Vers une série de diminutions des droits
L'accord de 2023 met en lumière une série de mesures qui pourraient entraîner une diminution du niveau des allocations chômage. Par exemple, l’introduction de la perte d'une allocation journalière lors des mois de 31 jours s’annonce comme une attaque directe contre les droits des allocataires. Ce type de mesure, bien qu'éventuellement présenté comme une amélioration, pourrait causer davantage de difficultés pour nombre de travailleurs.
Il est impératif de se battre pour empêcher de telles mesures, qui réduisent encore plus les droits des travailleurs alors même que la précarité est en forte augmentation.
Les seniors, à la triple peine en cas de licenciement
Les seniors se retrouvent au cœur des conséquences les plus dramatiques de cette réforme. Au nom de la fusion avec la réforme des retraites de 2023, deux mesures spécifiques s’annoncent particulièrement destructrices. La première consiste à retarder de deux ans les bornes de l'indemnisation, exposant de nombreux seniors au risque de se retrouver sans aucune ressource avant d'atteindre l'âge de la retraite.

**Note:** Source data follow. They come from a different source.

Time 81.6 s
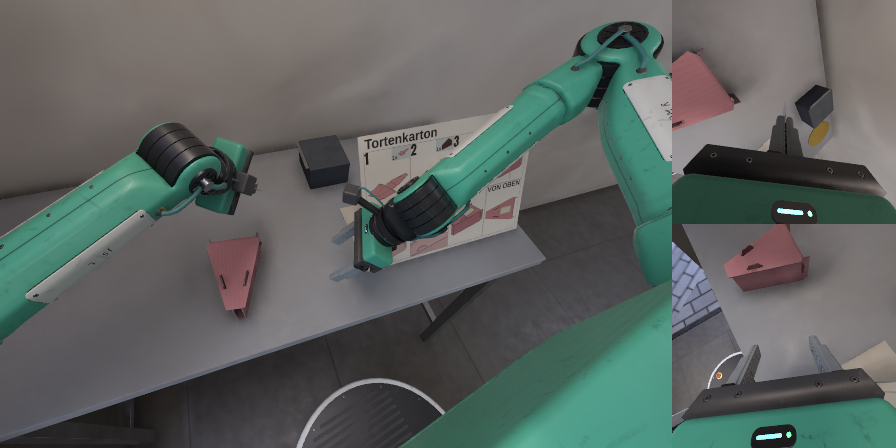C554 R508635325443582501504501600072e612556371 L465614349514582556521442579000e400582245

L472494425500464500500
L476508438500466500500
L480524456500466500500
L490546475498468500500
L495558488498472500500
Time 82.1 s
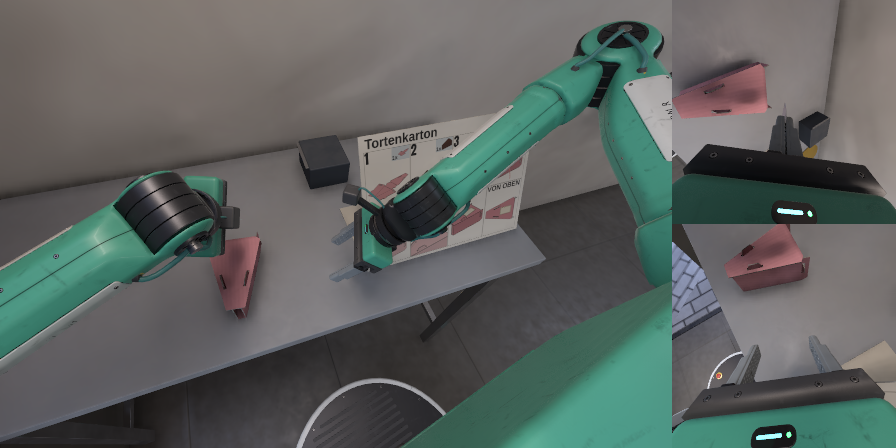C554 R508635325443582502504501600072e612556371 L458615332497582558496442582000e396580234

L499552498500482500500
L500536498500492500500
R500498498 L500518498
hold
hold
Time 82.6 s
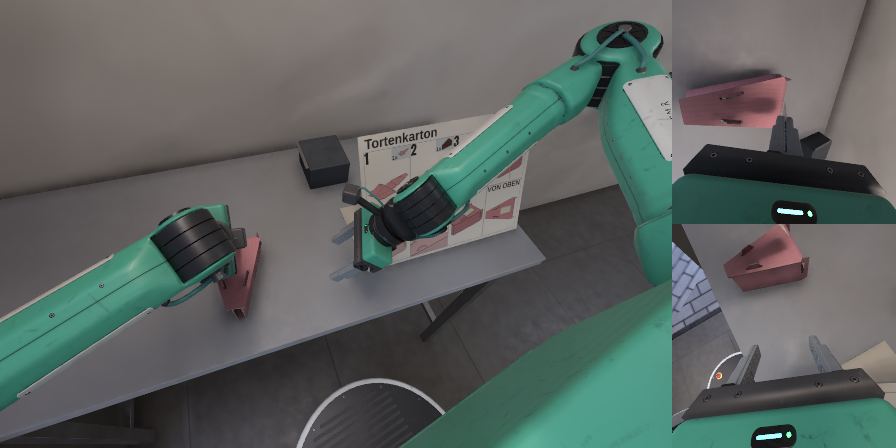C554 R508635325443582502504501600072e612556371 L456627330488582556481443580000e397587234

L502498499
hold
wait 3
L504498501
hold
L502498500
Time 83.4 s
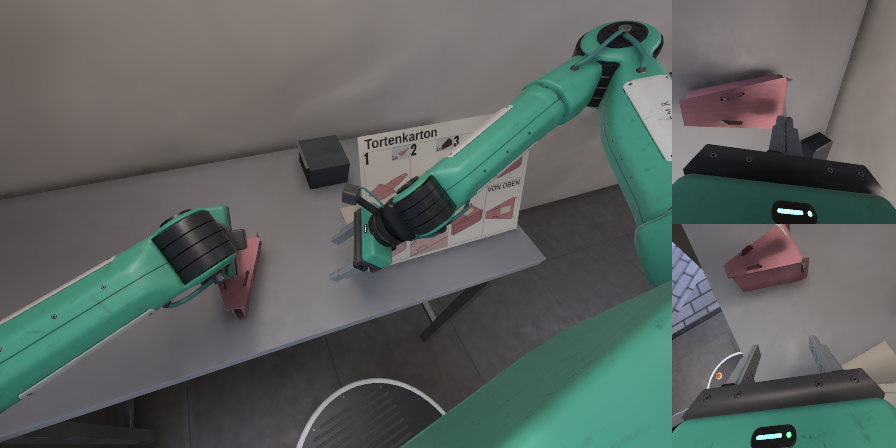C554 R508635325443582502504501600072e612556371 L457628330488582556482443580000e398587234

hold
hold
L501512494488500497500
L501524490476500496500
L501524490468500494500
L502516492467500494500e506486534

Actuellement, les seniors peuvent bénéficier d’une indemnisation plus longue, mais en reculant celles-ci à 55 et 57 ans, ce sont environ 15 000 personnes par mois qui pourraient sortir du système d'indemnisation prématurément. En parallèle, le décalage du maintien des droits par rapport à l'âge légal de départ à la retraite constitue une autre menace. Cette situation pourrait précipiter des milliers de personnes vers les minima sociaux, créant ainsi un nouveau groupe de précaires.
Une cible supplémentaire : les travailleurs frontaliers
Les travailleurs frontaliers ne sont pas épargnés par cette vague de changements. Avec environ 450 000 salariés se rendant chaque jour en Suisse, au Luxembourg ou dans d'autres pays voisins, les conséquences sur leurs allocations chômage sont inquiétantes. En effet, alors qu’environ 80 000 d'entre eux se retrouvent au chômage chaque année, le patronat vise à réduire drastiquement les allocations, en les calculant sur la base du salaire moyen français, entraînant une allocation potentiellement divisée par deux pour ceux qui travaillent en Suisse.
Un refus d’augmenter les cotisations des hauts salaires
Alors que le système d'allocation connaît des coupes importantes, il est frappant de constater le refus du patronat d’augmenter les cotisations sur les salaires les plus élevés. La CGT a proposé de doubler les cotisations pour les salaires allant de 15 500 à 31 000 euros mensuels. Cependant, ce projet a été rejeté par le Medef, soulignant une réelle inégalité dans la gestion des charges entre les différents niveaux de salariés.
Les menaces du patronat
Les négociations en cours sont marquées par une série de menaces de la part du patronat. Des propositions de gel des revalorisations des allocations pour les deux prochaines années sont sur la table, ainsi qu'une dégressivité qui toucherait tous les allocataires. De plus, les annexes 8 et 10 des intermittents du spectacle, qui devaient bénéficier d’un statut précis, sont menacées, rendant leur situation encore plus complexe et instable.
La réforme des retraites souligne des enjeux majeurs pour le système d'assurance chômage. De nombreuses personnes risquent de se retrouver dans des conditions précaires, avec des droits de plus en plus restreints. Il est essentiel d’examiner ces mesures avec un regard critique et de poursuivre la lutte pour la protection des droits des travailleurs et des allocataires, allant à l'encontre de toute forme de précarisation.